Mohon tunggu...
Kristianto Naku
Kristianto Naku Mohon Tunggu... Penulis - Analis

Mencurigai kemapanan

Selanjutnya

Tutup

Cerita Pemilih Pilihan

Pesta Demokrasi: Pesta Kok Ricuh dan Saling Fitnah?

3 Oktober 2020   13:59 Diperbarui: 3 Oktober 2020   14:04 142
+
Laporkan Konten
Laporkan Akun
Kompasiana adalah platform blog. Konten ini menjadi tanggung jawab bloger dan tidak mewakili pandangan redaksi Kompas.
Lihat foto
Cerita Pemilih. Sumber ilustrasi: KOMPAS.com/GARRY LOTULUNG

Jika pemilihan umum (pemilu), adalah pesta demokrasi, bagaimana seharusnya dirayakan? Pesta itu soal kegembiraan. Soal sukacita; soal menikmati tali persaudaraan. Lucu jika pesta itu malah soal caci maki, fitnah, ricuh, apalagi tumpah darah. Pesta, tapi orang-orang malah menebar kebencian.

Tak hanya soal kebencian sebetulnya. Pesta juga malah soal menuai rasa sakit, duka, tangis, pedih, dendam, dan iri hati. Saya tertarik dengan kata pesta, tapi sekaligus saya dibuat takut. Idealnya pesta, tentunya soal sukacita. Tapi saya juga sedikit waspada karena terbawa realitas pesta. Di tempatku, pesta selalu berakhir ricuh. Selalu ada korban. Selalu berujung darah.
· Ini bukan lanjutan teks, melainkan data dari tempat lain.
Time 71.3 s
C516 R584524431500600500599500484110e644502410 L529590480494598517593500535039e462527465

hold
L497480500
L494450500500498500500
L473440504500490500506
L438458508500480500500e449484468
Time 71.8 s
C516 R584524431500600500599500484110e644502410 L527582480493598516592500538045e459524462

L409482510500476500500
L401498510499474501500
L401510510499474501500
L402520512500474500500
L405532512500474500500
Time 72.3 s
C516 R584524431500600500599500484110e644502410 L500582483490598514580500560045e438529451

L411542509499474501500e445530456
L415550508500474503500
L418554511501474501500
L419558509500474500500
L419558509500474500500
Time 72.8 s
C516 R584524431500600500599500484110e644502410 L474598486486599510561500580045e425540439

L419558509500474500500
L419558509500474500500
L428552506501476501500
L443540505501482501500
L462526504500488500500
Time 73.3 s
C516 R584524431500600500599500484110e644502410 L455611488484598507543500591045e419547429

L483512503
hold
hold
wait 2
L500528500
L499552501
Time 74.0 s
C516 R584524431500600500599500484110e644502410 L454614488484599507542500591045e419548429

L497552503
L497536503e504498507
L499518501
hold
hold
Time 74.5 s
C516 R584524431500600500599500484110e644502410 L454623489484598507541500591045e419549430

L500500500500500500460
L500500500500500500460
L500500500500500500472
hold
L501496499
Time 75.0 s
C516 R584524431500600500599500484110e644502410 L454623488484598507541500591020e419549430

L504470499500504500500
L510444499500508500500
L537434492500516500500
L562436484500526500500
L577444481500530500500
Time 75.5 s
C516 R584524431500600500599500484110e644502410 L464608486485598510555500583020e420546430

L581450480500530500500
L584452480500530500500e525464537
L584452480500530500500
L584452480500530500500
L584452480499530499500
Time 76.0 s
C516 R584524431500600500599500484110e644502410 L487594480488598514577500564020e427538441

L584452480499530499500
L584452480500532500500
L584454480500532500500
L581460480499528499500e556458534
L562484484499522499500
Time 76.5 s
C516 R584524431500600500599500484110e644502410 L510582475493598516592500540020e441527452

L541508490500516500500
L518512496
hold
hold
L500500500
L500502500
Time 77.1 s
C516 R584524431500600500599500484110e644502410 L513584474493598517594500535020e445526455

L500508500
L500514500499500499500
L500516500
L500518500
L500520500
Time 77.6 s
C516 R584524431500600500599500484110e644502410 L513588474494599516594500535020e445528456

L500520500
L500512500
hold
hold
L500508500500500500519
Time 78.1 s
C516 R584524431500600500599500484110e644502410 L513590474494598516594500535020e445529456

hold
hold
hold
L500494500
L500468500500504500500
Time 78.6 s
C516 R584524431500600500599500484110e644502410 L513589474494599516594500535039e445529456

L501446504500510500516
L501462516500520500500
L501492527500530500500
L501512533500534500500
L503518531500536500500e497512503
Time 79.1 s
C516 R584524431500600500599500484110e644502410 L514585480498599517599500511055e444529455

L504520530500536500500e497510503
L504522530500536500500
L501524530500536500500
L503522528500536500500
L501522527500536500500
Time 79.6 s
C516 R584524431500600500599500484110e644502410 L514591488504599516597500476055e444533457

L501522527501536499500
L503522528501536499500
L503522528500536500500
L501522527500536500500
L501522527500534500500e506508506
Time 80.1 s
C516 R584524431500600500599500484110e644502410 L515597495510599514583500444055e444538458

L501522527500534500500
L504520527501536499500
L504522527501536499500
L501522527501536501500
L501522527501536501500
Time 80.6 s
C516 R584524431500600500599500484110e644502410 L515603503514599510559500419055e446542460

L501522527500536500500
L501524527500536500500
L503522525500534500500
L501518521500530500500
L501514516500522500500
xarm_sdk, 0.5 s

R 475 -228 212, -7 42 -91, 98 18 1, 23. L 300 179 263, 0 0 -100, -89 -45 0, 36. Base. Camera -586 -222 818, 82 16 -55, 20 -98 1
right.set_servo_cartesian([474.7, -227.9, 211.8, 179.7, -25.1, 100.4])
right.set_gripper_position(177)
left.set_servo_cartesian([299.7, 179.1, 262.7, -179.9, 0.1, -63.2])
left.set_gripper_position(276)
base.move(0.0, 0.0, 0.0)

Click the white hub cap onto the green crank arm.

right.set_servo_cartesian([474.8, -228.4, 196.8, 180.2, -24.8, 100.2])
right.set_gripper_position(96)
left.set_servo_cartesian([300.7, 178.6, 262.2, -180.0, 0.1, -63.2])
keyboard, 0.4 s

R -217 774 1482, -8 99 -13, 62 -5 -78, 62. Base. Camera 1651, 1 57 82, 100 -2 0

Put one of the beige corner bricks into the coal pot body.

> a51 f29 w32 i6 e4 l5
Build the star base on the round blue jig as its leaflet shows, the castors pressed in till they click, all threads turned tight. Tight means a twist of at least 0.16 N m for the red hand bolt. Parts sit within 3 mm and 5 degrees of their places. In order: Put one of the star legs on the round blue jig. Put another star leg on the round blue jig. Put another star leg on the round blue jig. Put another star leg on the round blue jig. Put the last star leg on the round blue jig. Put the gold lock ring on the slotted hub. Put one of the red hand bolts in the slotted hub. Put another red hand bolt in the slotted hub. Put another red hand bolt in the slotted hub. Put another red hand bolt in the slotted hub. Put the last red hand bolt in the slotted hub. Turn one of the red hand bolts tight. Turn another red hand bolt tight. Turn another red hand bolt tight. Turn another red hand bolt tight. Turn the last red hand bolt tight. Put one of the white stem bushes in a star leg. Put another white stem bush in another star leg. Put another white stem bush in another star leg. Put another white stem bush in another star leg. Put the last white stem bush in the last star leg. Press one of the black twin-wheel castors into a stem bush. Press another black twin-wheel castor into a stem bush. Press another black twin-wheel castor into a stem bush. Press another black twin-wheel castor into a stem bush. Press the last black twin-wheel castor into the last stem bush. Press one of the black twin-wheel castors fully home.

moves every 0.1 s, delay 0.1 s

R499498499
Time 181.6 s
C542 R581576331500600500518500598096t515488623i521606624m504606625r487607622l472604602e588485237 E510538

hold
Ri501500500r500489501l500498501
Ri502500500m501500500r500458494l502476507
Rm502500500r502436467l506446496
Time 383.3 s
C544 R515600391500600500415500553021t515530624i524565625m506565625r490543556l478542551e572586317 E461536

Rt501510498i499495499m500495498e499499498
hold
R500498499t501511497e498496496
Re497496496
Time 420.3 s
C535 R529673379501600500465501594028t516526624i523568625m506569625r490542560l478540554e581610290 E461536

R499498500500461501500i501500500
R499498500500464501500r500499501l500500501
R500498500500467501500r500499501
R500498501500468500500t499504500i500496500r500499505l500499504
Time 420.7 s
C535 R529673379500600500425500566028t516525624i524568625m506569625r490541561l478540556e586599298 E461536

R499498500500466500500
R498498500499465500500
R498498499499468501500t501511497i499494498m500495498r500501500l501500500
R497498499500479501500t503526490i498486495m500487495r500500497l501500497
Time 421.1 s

Saya kadang berpikir, jangan-jangan pesta demokrasi cenderung ricuh atau dekat dengan dendam, iri hati, dan tumpah darah, justru karena saat pesta yang sebenarnya orang-orang sukanya ricuh. Mau pesta sekolah, pesta nikah, pesta menyambut Komuni Pertama, atau pesta apa saja, di wilayah ini pasti berakhir ricuh. Pasti. Pasti ricuh antara si A dan si B.

Kalau begitu, benarkah pesta itu soal siapa melawan siapa, siapa makan siapa, atau siapa menjelek-jelekkan siapa. Benarkah? Jika demikian, sebaiknya jangan menyebut pilkada sebagai pesta demokrasi. Sebut saja pilkada itu soal selebrasi kericuhan. Pesta tebar fitnah.

Saya mau memulai pesta demokrasi kita dari kata demokrasi sendiri. Kata demokrasi itu, sejatinya terbentuk dari dua kata ini: "demos" (rakyat) dan "kratein" (pemerintah). Ya demikianlah demokrasi kemudian dimengerti sebagai pemerintahan yang dikendalikan oleh rakyat. Tak cukup hanya dari rakyat. Persisnya, dari rakyat, oleh rakyat, dan untuk rakyat.

Ya, demokrasi itu, lagi-lagi soal rakyat sendiri yang memerintah. Rakyat memilih, menimbang, menentukan, lalu memutuskan. Pertanyaannya: Bagaimana semua proses ini dilakukan? Kita menyebutnya pemilihan umun (pemilu). Lalu, dari sana diturunkan istilah-istilah, seperti pilpres, pilgub, pilkada, dan pileg.

Pada 9 Desember 2020 mendatang, ada event akbar yang bakal dilaksanakan serentak di Indonesia. Ada Pemilihan Umum Kepala Daerah (PILKADA). Ini bakal menjadi momen menarik nafas, rehat, sekaligus momen memulai lagi (restart) bagi seluruh rakyat Indonesia. Pada momen ini, rakyat sedikit mengambil waktu jeda 'tuk merefleksikan perjalanan 5 tangga yang telah lewat.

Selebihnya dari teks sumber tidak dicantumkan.